I remember sitting on his knee, happy to be close to him.
Things changed dramatically after Grandma died. She had contracted food poisoning. It was so severe that she was hospitalized for life in Teddington hospital. When she eventually passed to the other side my grandfather became very depressed. He moved out of his bedroom and set up a bed in the dark, small wedge-shaped cupboard under the stairs. For the first time in my life I had my own bedroom as my mother moved into the now vacated other bedroom. But it was a sad situation. My grandfather would stay behind his slanted closed door almost for the whole day, hardly coming out. He pinned newspaper cuttings to the wall as if he was back in the trenches. My mom was angry, and worried, when he started to burn candles in the low ceilinged room rather than using the single naked light bulb. He could have set the whole house on fire.
The winter of 1957 granddad contracted pneumonia. My mom and I had to move him from his hide-away and back upstairs in his bedroom, so the doctor could visit and check on him. I’ll never forget the November day he died. I was twelve. It was very cold. I was busy laying a fire in the front room. My mom had the oven on in the kitchen. “What do you want for breakfast?” she shouted to me. Before I could answer we heard a thud from upstairs. My mom looked worried. She lit a cigarette. I’ll always remember that smell of burning tobacco. “You go up and check on him” she ordered. Sheepishly, I climbed the stairs and looked in the room. He had fallen on the floor. I noticed that he had **** the bed. I was horrified. I touched his body. He was dead. I was sure. I ran down and told my mother. She went upstairs and checked on her dad and then told me to run down the road to the public telephone box and call 999.
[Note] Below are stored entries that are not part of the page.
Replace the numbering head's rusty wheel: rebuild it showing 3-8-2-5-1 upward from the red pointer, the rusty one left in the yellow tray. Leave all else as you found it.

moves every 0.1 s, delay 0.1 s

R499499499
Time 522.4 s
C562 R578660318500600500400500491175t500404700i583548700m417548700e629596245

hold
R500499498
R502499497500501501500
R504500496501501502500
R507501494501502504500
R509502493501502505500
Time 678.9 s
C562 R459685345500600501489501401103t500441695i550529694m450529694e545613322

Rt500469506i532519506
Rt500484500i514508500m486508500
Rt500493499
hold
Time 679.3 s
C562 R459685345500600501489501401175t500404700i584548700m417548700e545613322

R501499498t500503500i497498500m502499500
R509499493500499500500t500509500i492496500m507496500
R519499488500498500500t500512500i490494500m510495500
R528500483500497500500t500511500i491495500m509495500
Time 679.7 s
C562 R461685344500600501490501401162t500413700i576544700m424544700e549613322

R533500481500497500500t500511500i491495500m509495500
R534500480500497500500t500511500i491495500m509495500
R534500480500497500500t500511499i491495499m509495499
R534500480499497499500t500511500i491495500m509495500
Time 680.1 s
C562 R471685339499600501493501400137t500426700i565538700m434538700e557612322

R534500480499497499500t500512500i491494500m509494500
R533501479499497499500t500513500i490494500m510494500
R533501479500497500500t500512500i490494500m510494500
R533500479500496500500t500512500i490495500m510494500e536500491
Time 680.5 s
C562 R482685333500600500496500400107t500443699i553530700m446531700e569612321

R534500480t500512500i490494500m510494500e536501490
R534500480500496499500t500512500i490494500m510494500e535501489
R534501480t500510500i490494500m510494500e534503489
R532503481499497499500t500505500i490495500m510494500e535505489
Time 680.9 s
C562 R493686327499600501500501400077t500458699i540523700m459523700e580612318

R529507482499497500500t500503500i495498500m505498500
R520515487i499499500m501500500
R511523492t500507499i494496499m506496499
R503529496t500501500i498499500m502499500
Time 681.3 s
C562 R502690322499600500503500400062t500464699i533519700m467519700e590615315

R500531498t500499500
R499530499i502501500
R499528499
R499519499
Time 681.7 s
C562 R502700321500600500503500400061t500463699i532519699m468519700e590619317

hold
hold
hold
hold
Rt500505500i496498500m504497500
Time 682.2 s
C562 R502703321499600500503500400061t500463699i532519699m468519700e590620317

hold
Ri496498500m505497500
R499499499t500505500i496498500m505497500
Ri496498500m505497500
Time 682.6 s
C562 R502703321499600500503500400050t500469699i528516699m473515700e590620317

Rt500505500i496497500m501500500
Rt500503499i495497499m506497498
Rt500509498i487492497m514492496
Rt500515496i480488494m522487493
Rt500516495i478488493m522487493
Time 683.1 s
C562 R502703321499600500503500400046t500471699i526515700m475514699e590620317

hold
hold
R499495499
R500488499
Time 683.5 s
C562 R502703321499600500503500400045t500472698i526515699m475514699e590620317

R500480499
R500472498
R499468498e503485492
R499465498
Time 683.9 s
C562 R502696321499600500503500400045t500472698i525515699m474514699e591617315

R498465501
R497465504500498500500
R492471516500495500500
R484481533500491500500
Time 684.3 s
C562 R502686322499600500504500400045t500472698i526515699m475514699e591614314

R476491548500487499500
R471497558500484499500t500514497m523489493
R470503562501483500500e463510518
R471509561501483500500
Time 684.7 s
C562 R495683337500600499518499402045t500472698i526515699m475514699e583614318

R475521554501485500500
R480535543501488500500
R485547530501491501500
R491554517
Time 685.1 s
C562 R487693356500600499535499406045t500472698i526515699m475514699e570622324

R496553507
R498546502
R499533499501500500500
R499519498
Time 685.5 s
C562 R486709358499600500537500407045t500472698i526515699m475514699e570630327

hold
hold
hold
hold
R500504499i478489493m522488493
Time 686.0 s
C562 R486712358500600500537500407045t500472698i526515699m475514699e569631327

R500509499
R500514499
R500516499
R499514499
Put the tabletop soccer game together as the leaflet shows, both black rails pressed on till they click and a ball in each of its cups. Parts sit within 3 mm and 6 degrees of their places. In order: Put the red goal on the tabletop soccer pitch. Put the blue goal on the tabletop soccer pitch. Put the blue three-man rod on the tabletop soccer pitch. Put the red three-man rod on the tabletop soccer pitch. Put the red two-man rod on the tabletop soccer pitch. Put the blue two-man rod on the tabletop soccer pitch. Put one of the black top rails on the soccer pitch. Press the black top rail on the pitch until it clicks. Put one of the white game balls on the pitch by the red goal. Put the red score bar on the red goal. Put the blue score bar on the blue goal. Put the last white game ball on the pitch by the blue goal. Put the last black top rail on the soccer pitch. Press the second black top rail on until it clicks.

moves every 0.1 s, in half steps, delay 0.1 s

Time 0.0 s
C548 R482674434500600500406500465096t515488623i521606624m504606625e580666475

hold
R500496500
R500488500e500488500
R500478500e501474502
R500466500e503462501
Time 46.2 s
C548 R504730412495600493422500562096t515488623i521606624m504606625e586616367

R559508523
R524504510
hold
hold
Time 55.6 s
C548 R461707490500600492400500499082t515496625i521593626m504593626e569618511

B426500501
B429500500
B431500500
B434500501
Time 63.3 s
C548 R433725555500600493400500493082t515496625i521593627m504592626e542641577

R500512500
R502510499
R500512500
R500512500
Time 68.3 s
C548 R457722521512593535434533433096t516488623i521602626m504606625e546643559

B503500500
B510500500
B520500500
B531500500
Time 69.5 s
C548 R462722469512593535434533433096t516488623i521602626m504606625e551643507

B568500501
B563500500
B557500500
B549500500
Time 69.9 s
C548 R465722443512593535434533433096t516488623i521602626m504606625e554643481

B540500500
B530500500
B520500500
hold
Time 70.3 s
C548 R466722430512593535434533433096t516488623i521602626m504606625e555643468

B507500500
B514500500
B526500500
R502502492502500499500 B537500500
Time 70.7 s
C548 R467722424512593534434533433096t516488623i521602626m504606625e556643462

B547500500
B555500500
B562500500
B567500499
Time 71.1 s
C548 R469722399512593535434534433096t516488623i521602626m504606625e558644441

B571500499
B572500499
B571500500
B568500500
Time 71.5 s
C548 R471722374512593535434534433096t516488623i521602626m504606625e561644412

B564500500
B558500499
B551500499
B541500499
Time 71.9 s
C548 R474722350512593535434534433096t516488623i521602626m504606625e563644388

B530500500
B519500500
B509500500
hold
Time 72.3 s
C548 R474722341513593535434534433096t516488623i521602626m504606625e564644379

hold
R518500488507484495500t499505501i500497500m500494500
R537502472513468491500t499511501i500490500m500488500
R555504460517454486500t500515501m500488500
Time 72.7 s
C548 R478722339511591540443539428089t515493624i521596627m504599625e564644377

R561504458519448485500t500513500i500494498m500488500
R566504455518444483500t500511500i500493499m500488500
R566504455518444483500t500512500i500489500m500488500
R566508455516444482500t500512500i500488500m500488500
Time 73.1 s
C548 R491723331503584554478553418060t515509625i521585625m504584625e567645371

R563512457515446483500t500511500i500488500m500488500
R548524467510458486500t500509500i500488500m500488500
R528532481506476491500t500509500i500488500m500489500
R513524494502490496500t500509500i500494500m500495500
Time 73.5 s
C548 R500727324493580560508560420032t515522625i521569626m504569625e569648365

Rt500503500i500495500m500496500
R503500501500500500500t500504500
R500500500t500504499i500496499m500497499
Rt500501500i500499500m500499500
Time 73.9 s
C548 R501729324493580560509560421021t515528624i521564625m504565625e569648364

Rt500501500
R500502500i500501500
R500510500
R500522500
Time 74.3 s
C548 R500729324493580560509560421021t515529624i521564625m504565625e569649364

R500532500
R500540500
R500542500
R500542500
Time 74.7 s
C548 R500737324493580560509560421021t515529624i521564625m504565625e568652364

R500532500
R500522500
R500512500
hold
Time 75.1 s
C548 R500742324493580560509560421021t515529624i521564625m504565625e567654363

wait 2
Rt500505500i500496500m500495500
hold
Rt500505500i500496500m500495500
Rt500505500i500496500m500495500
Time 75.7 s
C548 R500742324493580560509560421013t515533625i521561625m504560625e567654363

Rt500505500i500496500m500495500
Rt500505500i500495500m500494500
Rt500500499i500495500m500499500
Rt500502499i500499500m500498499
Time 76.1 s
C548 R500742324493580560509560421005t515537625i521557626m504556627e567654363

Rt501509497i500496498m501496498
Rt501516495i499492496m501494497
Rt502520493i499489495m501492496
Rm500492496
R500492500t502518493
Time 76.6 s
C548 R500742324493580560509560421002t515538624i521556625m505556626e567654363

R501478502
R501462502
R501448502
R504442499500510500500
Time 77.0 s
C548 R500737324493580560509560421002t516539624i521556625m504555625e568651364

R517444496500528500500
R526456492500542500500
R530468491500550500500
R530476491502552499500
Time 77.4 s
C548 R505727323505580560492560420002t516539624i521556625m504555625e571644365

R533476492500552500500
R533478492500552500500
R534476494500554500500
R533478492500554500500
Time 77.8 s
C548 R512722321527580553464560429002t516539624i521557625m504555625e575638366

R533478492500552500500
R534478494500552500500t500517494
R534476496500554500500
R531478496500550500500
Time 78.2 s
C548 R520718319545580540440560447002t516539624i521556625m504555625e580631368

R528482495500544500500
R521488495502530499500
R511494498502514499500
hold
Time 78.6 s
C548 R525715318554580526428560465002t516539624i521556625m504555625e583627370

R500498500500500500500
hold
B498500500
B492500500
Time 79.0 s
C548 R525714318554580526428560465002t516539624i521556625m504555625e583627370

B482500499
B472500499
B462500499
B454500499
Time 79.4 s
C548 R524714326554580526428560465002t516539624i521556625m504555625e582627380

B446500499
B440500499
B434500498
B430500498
When they came to get his body my mom didn’t want me to see my grandfather that final time. Young people were not supposed to see the dead in case they were scarred for life. I was confined to the kitchen. I was not even allowed to attend the funeral. But I had to clean out his bedroom in the cupboard under the stairs, remove the press clippings from the walls, and tidy up his few remaining possessions. Inside I shut the door and sat in the darkness and thought about his life, and what he had given me, as he retreated back to the trenches: his dugout of dreams.”